JChampollion is a Java implementation of the Champollion program described by Smadja, McKeown and Hatzivassiloglou in this paper:
JChampollion accepts a sentence-aligned, bilingual corpus and a collocation in the source text (such as those produced by Xtract) and produces a translation of the collocation in the target language. What's a collocation? A collocation is defined as "recurrent combinations of words that co-occur more often than expected by chance and that correspond to arbitrary word usages." Basically, they're groups of words that often go together and usually mean something different when together than when they're apart. Examples are "The United Nations" and "Natural Language Processing".
The original Champollion was written for English as the source text and French as the target text, and used the Hansards Corpus for evaluation. JChampollion uses English as the source language and German as the target language. Development and testing was done with the Europarl Corpus.
Here are some example translations produced by JChampollion:
Source Language Collocation | JChampollion Output |
---|---|
Madam President | frau präsidentin |
member states | mitgliedstaaten |
the committee on agriculture and rural development | landwirtschaft ländliche |
report on competition policy | wettbewerbspolitik |
JChampollion was implemented as part of a grad school semester project. More information about that project is available at the project page.
JChampollion is as close to the original implementation of Champollion as could be achieved from reading the paper describing its algorithm. The only detail that is left vague concerns closed class words. The authors of the paper mention that they do not return closed class words from the target language in their translations, because their frequency messes up the statistical correlation data for the rest of the corpus. However, they don't specify exactly which closed class words they exclude. In JChampollion, most of the German articles and prepositions are excluded (with some morphological differences accounted for), but nothing else. Nevertheless, the lack of prepositions and articles greatly reduces the accuracy of the translations.
The index files for the corpus are rather large, about 50% larger than the corpus itself. Ideally the index would be kept in memory, but as the corpus size grows, this becomes impractical. So, the index is loaded from disk.

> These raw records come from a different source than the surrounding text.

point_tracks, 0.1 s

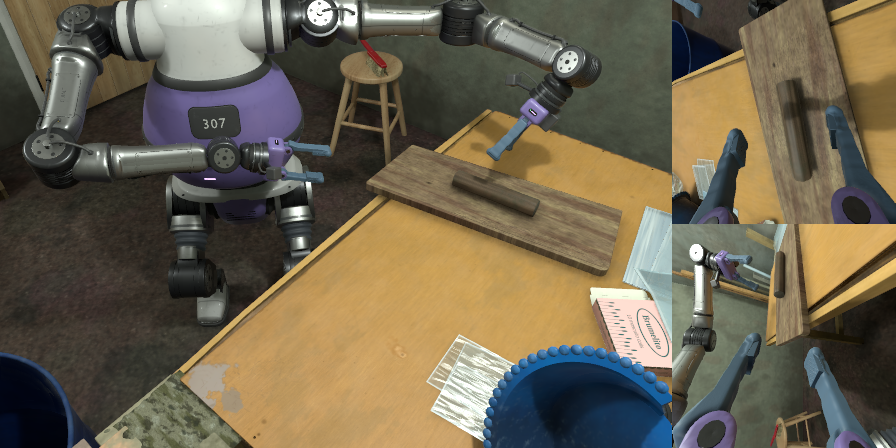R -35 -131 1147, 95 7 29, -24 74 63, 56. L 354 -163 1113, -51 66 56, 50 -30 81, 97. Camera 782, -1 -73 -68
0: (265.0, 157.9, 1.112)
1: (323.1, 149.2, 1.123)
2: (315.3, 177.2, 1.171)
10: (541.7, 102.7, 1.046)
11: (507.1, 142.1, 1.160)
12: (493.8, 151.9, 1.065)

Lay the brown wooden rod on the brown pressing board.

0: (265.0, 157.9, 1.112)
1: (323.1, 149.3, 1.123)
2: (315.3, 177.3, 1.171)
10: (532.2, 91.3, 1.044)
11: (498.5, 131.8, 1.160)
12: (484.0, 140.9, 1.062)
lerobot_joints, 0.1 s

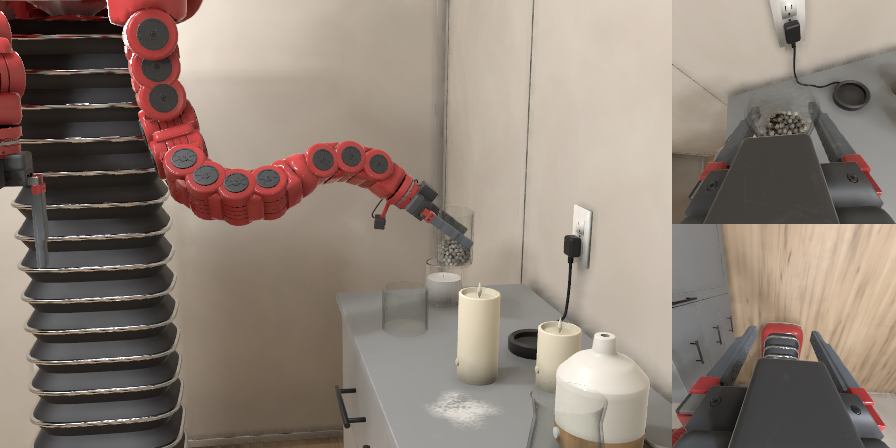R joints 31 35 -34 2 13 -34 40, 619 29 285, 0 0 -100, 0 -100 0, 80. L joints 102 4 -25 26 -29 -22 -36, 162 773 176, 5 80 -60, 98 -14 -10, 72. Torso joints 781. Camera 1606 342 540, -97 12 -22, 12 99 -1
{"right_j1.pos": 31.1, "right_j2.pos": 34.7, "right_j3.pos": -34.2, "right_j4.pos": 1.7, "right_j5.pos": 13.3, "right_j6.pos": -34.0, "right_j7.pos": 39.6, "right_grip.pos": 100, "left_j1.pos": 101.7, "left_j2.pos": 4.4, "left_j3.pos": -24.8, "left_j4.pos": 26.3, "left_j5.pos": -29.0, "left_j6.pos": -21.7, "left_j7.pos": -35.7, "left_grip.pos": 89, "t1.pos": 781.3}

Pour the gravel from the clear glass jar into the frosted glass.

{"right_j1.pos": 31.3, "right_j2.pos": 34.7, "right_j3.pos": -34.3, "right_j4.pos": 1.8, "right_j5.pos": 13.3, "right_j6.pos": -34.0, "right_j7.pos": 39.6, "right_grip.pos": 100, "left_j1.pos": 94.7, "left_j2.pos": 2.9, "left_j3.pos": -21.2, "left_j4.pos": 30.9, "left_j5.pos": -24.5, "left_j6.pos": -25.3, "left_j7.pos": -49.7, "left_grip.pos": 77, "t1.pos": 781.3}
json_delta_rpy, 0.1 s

Note: this software was written as a student project over a few days in 2005 for the Natural Language Processing course EECS 595 at the University of Michigan. It might be useful or interesting, but it almost certainly has bugs.
First, make sure you have Java installed. Then, after cloning the repository, you'll need to build the software. JChampollion uses Gradle Wrapper, so you can build everything with this command:
$ ./gradlew installDist
You'll need a sentence-aligned English-German corpus. Development was done with files from the Europarl Corpus.
Once you've built the software and you have corpus files, you can run JChampollion. Running it without any arguments will print some help information:
$ ./build/install/JChampollion/bin/JChampollion
The first time you run JChampollion on a given corpus, you must include the
-index
argument, so the corpus will be indexed. You must also tell
JChampollion where to find the source and target files, as well as which
collocation should be translated.
./build/install/JChampollion/bin/JChampollion -source ./ep-00-en.txt -target ./ep-00-de.txt -co "member state" -index
On subsequent runs you don't need to include the -index
argument, as long
as the corpus doesn't change.
./build/install/JChampollion/bin/JChampollion -source ./ep-00-en.txt -target ./ep-00-de.txt -co "member state"
This code is free software licensed under the GPL v3. See the COPYING file for details.